Dengan ini saya melimpahkan hak cipta dari karya tulis saya kepada Institut
Pertanian Bogor.

Bogor, Agustus 2014
Lia Amaliah
NIM F451130126

RINGKASAN
LIA AMALIAH. Analisis Bangkitan Debu Jatuh Udara Ambien dari Lima Jenis
Tanah Utama di Pulau Jawa. Dibimbing oleh ARIEF SABDO YUWONO dan
BUDI MULYANTO.
Debu jatuh merupakan salah satu parameter kualitas udara dan dapat
menyebabkan infeksi saluran pernapasan atas (ISPA). Tujuan penelitian ini antara
lain: (1) Menganalisis korelasi antara bangkitan debu jatuh, kecepatan angin,
kadar air tanah, dan persentase tutupan lahan pada lima jenis tanah utama di Pulau
Jawa; (2) Mendeskripsikan pengaruh kecepatan angin, kadar air tanah, dan
persentase tutupan lahan terhadap bangkitan debu jatuh; dan (3) Menyusun
gambaran mengenai dampak negatif bangkitan debu jatuh berdasarkan distribusi
ukuran partikel dari setiap jenis tanah.
Penelitian ini dilakukan pada bulan Februari 2013-Maret 2014. Pengukuran di
lapangan dilakukan pada lahan terbuka dengan jenis tanah Inceptisol di Kota
Bogor, Ultisol di Kab. Bogor, Andisol di Kab. Kuningan, Entisol di Kab.
Karawang, dan Vertisol di Kab. Madiun. Pengukuran di laboratorium dilakukan di

Lab.

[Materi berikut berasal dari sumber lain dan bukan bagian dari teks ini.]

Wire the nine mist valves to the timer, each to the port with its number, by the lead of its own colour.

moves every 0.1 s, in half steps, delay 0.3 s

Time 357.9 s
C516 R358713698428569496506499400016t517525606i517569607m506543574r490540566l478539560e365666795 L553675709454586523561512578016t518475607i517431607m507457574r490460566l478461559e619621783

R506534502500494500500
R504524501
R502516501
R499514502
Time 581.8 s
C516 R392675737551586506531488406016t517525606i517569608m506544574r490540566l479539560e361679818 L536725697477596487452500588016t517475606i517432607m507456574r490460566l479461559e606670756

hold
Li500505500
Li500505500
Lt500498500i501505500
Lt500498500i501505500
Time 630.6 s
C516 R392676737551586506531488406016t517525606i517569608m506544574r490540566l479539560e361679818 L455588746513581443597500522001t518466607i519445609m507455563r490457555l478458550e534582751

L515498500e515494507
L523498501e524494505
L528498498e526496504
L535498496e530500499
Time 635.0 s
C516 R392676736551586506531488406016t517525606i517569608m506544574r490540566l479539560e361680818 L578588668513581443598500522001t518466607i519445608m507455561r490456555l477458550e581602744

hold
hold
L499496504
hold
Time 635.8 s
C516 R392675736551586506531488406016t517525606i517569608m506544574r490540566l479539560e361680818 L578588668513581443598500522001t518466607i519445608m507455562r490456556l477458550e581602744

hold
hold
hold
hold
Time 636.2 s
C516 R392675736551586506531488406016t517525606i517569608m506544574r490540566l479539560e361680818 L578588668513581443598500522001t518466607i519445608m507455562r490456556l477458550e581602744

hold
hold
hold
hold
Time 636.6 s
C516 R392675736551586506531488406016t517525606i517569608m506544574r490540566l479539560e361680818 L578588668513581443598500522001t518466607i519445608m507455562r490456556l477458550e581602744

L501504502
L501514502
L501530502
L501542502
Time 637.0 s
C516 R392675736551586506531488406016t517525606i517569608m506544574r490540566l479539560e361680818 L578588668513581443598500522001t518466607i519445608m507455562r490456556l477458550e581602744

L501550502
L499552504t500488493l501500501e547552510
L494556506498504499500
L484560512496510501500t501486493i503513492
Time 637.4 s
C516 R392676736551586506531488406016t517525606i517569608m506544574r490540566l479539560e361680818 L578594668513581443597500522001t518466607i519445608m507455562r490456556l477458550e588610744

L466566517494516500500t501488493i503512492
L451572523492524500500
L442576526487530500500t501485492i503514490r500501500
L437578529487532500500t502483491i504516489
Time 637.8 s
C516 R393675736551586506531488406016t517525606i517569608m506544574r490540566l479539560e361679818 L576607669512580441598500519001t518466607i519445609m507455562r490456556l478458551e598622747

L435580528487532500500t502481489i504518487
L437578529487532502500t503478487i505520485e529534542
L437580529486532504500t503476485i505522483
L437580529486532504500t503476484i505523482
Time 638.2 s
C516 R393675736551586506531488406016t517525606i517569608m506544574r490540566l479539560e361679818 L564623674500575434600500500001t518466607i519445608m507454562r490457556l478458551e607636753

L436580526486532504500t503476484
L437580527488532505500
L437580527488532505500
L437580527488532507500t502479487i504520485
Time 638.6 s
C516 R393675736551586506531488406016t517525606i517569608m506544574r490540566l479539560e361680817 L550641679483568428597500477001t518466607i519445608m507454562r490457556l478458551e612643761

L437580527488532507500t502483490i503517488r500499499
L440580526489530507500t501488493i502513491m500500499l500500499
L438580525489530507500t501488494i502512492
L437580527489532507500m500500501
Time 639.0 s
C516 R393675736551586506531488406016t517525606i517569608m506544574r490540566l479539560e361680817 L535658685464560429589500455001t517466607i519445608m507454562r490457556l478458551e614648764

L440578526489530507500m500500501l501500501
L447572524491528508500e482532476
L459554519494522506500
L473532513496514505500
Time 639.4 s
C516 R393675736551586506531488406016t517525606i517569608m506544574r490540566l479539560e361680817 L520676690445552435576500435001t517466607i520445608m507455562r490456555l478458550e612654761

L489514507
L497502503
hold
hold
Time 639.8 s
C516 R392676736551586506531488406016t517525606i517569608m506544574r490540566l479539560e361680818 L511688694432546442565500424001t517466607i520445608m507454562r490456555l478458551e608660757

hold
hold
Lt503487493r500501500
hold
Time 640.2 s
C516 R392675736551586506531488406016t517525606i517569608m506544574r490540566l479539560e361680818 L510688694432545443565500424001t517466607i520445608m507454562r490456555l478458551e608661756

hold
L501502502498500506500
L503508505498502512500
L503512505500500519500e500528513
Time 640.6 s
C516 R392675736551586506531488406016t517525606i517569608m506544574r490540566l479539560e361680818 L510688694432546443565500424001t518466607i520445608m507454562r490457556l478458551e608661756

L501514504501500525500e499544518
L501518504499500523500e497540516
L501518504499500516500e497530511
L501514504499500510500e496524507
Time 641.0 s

Teknik Lingkungan, Departemen Teknik Sipil dan Lingkungan.Alat dan
bahan yang digunakan selama pengukuran meliputi: dustfall canister [AS-2011-1],
kipas angin [Hercules; Ø 60 cm; 220 V; 170 W], digital anemometer [Lutron AM4201], digital moisture tester [OGA TA-5],terowongan [panjang 7.6 m; lebar 0.76
m; tinggi 2.4 m], neraca analitik [OHAUS Aventuror Pro], cawan petri [Ø=80
mm], filter paper 10μ [Whatmann #41], dan universal oven [UNB 400] .
Hasil analisis menunjukkan bahwa bangkitan debu jatuh berkorelasi positif
dengan kecepatan angin serta berkorelasi negatif dengan kadar air tanah dan
persentase tutupan lahan. Pengaruh kecepatan angin terhadap bangkitan debu
jatuh dari tanah Inceptisol pada pengukuran di lapangan dan di laboratorium
masing-masing sebesar 19.6% dan 51.0%, tanah Ultisol 36.6% dan 88.6%, tanah
Andisol 23.2% dan 84.3%, tanah Entisol 68.3% dan 61.7%, serta tanah Vertisol
63.5% dan 68.9%. Pengaruh kadar air tanah terhadap bangkitan debu jatuh dari
tanah Inceptisol pada pengukuran di lapangan dan di laboratorium masing-masing
sebesar 27.4% dan 44.1%, tanah Ultisol 37.5% dan 84.1%, tanah Andisol 29.4%
dan 59.4%, tanah Entisol 42.8% dan 42.1%, serta tanah Vertisol 74.8% dan 49.7%.
Pengaruh persentase tutupan lahan terhadap bangkitan debu jatuh pada tanah
Inceptisol adalah 95.0%, tanah Ultisol 82.9%, tanah Andisol 84.5%, tanah Entisol
87.6%, dan tanah Vertisol 80.4%.
Berdasarkan distribusi ukuran partikelnya, dampak negatif debu jatuh tanah
Vertisol terhadap kesehatan manusia diduga paling tinggi dibandingkan jenis

tanah lainnya karena debu jatuh tanah Vertisol mempunyai ukuran partikel halus
yang paling banyak (76.9%) sehingga partikel tersebut berpotensi tersimpan
dalam alveoli dan menganggu sistem pernafasan, sedangkan tanah Andisol dan
Inceptisol diduga berdampak rendah terhadap kesehatan manusia karena partikel
yang berukuran kecil relatif sedikit, yaitu 16.0% untuk tanah Andisol dan 11.1%
untuk tanah Inceptisol. Namun demikian, debu jatuh berukuran kasar dapat
menurunkan jarak pandang, mengganggu proses fotosintesis maupun ekosistem.
Kata kunci: Andisol, debu jatuh, Entisol, Inceptisol, Ultisol, Vertisol

SUMMARY
LIA AMALIAH. Analysis of Dustfall Generation in Ambien Air from Five Major
Soil Types in Java Island. Supervised by ARIEF SABDO YUWONO and BUDI
MULYANTO.
Dustfall is one of the parameters of air quality and can cause upper
respiratory tract infections. The objective of the research were to: (1) Analyze the
correlation between dustfall, soil moisture content, wind speed, and the percentage
of land cover on five main types of soil found in Java Island; (2) Describe the
influence of wind speed, soil moisture content, and the percentage of land cover
on dustfall generation; and (3) Arrange a negative impacts of dustfall generation
based on particle size distribution of any type of soil.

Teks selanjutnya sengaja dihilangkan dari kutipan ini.